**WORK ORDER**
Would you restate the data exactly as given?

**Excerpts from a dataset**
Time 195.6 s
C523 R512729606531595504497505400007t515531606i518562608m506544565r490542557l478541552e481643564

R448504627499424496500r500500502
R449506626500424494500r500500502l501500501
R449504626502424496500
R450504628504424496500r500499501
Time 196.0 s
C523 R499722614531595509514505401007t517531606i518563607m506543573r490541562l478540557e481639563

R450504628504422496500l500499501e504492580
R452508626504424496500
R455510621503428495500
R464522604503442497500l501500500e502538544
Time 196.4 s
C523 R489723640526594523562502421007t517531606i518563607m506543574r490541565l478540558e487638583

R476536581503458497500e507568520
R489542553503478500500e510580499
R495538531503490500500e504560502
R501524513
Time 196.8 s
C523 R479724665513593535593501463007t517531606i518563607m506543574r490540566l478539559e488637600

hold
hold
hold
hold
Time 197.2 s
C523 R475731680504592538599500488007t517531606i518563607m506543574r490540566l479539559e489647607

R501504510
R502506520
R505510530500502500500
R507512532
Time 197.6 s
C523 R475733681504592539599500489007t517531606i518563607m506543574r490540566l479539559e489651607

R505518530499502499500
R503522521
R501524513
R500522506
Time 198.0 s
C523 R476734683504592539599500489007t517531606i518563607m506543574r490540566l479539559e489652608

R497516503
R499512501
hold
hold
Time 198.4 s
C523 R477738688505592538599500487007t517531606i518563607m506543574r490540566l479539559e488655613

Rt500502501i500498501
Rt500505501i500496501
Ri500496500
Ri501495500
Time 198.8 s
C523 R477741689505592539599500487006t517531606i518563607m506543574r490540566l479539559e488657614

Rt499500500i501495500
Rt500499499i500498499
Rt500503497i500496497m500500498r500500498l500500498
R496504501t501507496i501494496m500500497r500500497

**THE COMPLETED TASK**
Time 195.6 s
C523 R512729606531595504497505400007t515531606i518562608m506544565r490542557l478541552e481643564

R448504627499424496500r500500502
R449506626500424494500r500500502l501500501
R449504626502424496500
R450504628504424496500r500499501
Time 196.0 s
C523 R499722614531595509514505401007t517531606i518563607m506543573r490541562l478540557e481639563

R450504628504422496500l500499501e504492580
R452508626504424496500
R455510621503428495500
R464522604503442497500l501500500e502538544
Time 196.4 s
C523 R489723640526594523562502421007t517531606i518563607m506543574r490541565l478540558e487638583

R476536581503458497500e507568520
R489542553503478500500e510580499
R495538531503490500500e504560502
R501524513
Time 196.8 s
C523 R479724665513593535593501463007t517531606i518563607m506543574r490540566l478539559e488637600

hold
hold
hold
hold
Time 197.2 s
C523 R475731680504592538599500488007t517531606i518563607m506543574r490540566l479539559e489647607

R501504510
R502506520
R505510530500502500500
R507512532
Time 197.6 s
C523 R475733681504592539599500489007t517531606i518563607m506543574r490540566l479539559e489651607

R505518530499502499500
R503522521
R501524513
R500522506
Time 198.0 s
C523 R476734683504592539599500489007t517531606i518563607m506543574r490540566l479539559e489652608

R497516503
R499512501
hold
hold
Time 198.4 s
C523 R477738688505592538599500487007t517531606i518563607m506543574r490540566l479539559e488655613

Rt500502501i500498501
Rt500505501i500496501
Ri500496500
Ri501495500
Time 198.8 s
C523 R477741689505592539599500487006t517531606i518563607m506543574r490540566l479539559e488657614

Rt499500500i501495500
Rt500499499i500498499
Rt500503497i500496497m500500498r500500498l500500498
R496504501t501507496i501494496m500500497r500500497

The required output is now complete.